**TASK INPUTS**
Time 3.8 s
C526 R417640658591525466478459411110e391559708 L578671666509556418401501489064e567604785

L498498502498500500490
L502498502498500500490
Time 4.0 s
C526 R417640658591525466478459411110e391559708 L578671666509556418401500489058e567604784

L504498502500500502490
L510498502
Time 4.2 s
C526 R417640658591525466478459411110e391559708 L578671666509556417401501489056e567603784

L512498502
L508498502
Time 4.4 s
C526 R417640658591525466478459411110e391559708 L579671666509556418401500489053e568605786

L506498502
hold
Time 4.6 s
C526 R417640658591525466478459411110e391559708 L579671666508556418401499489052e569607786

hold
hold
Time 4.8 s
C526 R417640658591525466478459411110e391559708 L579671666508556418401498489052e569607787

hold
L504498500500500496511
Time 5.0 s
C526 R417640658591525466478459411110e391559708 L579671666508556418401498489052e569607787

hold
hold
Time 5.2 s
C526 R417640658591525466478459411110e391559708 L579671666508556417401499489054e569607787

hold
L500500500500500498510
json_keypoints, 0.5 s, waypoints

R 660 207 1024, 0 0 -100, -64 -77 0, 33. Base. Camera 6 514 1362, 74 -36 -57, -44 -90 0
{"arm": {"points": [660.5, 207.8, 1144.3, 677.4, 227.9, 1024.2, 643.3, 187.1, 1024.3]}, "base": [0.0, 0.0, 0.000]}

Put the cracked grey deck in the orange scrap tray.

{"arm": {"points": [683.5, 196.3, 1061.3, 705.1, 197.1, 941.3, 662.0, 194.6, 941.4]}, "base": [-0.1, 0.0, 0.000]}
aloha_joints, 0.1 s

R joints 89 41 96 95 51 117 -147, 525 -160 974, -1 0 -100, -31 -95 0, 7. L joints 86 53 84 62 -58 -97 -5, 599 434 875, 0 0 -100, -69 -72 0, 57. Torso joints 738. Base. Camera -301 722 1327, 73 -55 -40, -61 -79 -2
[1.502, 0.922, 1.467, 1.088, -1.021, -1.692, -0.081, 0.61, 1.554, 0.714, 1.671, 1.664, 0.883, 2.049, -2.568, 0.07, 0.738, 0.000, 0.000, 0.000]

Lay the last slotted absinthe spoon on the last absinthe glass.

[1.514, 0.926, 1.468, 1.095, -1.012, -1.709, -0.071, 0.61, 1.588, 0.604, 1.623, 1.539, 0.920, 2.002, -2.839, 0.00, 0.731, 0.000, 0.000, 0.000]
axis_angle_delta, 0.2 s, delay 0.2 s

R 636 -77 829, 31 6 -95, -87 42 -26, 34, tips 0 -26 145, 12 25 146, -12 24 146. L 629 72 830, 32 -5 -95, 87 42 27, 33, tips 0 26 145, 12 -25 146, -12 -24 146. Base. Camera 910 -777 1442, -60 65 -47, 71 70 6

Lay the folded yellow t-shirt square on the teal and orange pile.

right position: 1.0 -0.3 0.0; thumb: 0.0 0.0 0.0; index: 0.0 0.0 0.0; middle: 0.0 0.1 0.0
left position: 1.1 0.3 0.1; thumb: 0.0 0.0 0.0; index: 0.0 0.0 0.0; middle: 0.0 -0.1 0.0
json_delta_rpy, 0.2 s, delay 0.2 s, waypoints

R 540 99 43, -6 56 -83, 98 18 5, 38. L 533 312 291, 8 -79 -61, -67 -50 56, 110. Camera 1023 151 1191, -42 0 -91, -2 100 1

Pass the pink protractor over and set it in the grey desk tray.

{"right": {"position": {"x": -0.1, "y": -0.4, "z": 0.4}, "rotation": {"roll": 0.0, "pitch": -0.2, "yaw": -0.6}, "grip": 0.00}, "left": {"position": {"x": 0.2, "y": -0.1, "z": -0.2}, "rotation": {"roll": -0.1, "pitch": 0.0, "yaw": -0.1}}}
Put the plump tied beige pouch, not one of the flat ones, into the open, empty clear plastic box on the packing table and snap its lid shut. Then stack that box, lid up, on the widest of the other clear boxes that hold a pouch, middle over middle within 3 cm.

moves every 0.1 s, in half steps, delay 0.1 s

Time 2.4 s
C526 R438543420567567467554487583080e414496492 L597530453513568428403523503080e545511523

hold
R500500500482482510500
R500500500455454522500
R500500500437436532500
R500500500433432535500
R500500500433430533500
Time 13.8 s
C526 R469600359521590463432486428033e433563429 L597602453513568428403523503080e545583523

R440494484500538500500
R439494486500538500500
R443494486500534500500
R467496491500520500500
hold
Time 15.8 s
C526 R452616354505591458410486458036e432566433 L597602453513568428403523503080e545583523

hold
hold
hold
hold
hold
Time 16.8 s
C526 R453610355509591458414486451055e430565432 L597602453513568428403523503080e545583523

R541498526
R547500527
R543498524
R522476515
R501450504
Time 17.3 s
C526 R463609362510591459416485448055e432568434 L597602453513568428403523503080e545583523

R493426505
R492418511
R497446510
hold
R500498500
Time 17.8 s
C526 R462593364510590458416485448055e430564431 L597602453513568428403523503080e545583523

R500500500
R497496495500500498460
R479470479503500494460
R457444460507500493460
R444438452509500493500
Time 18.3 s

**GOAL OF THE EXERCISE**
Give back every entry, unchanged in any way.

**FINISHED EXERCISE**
Time 3.8 s
C526 R417640658591525466478459411110e391559708 L578671666509556418401501489064e567604785

L498498502498500500490
L502498502498500500490
Time 4.0 s
C526 R417640658591525466478459411110e391559708 L578671666509556418401500489058e567604784

L504498502500500502490
L510498502
Time 4.2 s
C526 R417640658591525466478459411110e391559708 L578671666509556417401501489056e567603784

L512498502
L508498502
Time 4.4 s
C526 R417640658591525466478459411110e391559708 L579671666509556418401500489053e568605786

L506498502
hold
Time 4.6 s
C526 R417640658591525466478459411110e391559708 L579671666508556418401499489052e569607786

hold
hold
Time 4.8 s
C526 R417640658591525466478459411110e391559708 L579671666508556418401498489052e569607787

hold
L504498500500500496511
Time 5.0 s
C526 R417640658591525466478459411110e391559708 L579671666508556418401498489052e569607787

hold
hold
Time 5.2 s
C526 R417640658591525466478459411110e391559708 L579671666508556417401499489054e569607787

hold
L500500500500500498510
json_keypoints, 0.5 s, waypoints

R 660 207 1024, 0 0 -100, -64 -77 0, 33. Base. Camera 6 514 1362, 74 -36 -57, -44 -90 0
{"arm": {"points": [660.5, 207.8, 1144.3, 677.4, 227.9, 1024.2, 643.3, 187.1, 1024.3]}, "base": [0.0, 0.0, 0.000]}

Put the cracked grey deck in the orange scrap tray.

{"arm": {"points": [683.5, 196.3, 1061.3, 705.1, 197.1, 941.3, 662.0, 194.6, 941.4]}, "base": [-0.1, 0.0, 0.000]}
aloha_joints, 0.1 s

R joints 89 41 96 95 51 117 -147, 525 -160 974, -1 0 -100, -31 -95 0, 7. L joints 86 53 84 62 -58 -97 -5, 599 434 875, 0 0 -100, -69 -72 0, 57. Torso joints 738. Base. Camera -301 722 1327, 73 -55 -40, -61 -79 -2
[1.502, 0.922, 1.467, 1.088, -1.021, -1.692, -0.081, 0.61, 1.554, 0.714, 1.671, 1.664, 0.883, 2.049, -2.568, 0.07, 0.738, 0.000, 0.000, 0.000]

Lay the last slotted absinthe spoon on the last absinthe glass.

[1.514, 0.926, 1.468, 1.095, -1.012, -1.709, -0.071, 0.61, 1.588, 0.604, 1.623, 1.539, 0.920, 2.002, -2.839, 0.00, 0.731, 0.000, 0.000, 0.000]
axis_angle_delta, 0.2 s, delay 0.2 s

R 636 -77 829, 31 6 -95, -87 42 -26, 34, tips 0 -26 145, 12 25 146, -12 24 146. L 629 72 830, 32 -5 -95, 87 42 27, 33, tips 0 26 145, 12 -25 146, -12 -24 146. Base. Camera 910 -777 1442, -60 65 -47, 71 70 6

Lay the folded yellow t-shirt square on the teal and orange pile.

right position: 1.0 -0.3 0.0; thumb: 0.0 0.0 0.0; index: 0.0 0.0 0.0; middle: 0.0 0.1 0.0
left position: 1.1 0.3 0.1; thumb: 0.0 0.0 0.0; index: 0.0 0.0 0.0; middle: 0.0 -0.1 0.0
json_delta_rpy, 0.2 s, delay 0.2 s, waypoints

R 540 99 43, -6 56 -83, 98 18 5, 38. L 533 312 291, 8 -79 -61, -67 -50 56, 110. Camera 1023 151 1191, -42 0 -91, -2 100 1

Pass the pink protractor over and set it in the grey desk tray.

{"right": {"position": {"x": -0.1, "y": -0.4, "z": 0.4}, "rotation": {"roll": 0.0, "pitch": -0.2, "yaw": -0.6}, "grip": 0.00}, "left": {"position": {"x": 0.2, "y": -0.1, "z": -0.2}, "rotation": {"roll": -0.1, "pitch": 0.0, "yaw": -0.1}}}
Put the plump tied beige pouch, not one of the flat ones, into the open, empty clear plastic box on the packing table and snap its lid shut. Then stack that box, lid up, on the widest of the other clear boxes that hold a pouch, middle over middle within 3 cm.

moves every 0.1 s, in half steps, delay 0.1 s

Time 2.4 s
C526 R438543420567567467554487583080e414496492 L597530453513568428403523503080e545511523

hold
R500500500482482510500
R500500500455454522500
R500500500437436532500
R500500500433432535500
R500500500433430533500
Time 13.8 s
C526 R469600359521590463432486428033e433563429 L597602453513568428403523503080e545583523

R440494484500538500500
R439494486500538500500
R443494486500534500500
R467496491500520500500
hold
Time 15.8 s
C526 R452616354505591458410486458036e432566433 L597602453513568428403523503080e545583523

hold
hold
hold
hold
hold
Time 16.8 s
C526 R453610355509591458414486451055e430565432 L597602453513568428403523503080e545583523

R541498526
R547500527
R543498524
R522476515
R501450504
Time 17.3 s
C526 R463609362510591459416485448055e432568434 L597602453513568428403523503080e545583523

R493426505
R492418511
R497446510
hold
R500498500
Time 17.8 s
C526 R462593364510590458416485448055e430564431 L597602453513568428403523503080e545583523

R500500500
R497496495500500498460
R479470479503500494460
R457444460507500493460
R444438452509500493500
Time 18.3 s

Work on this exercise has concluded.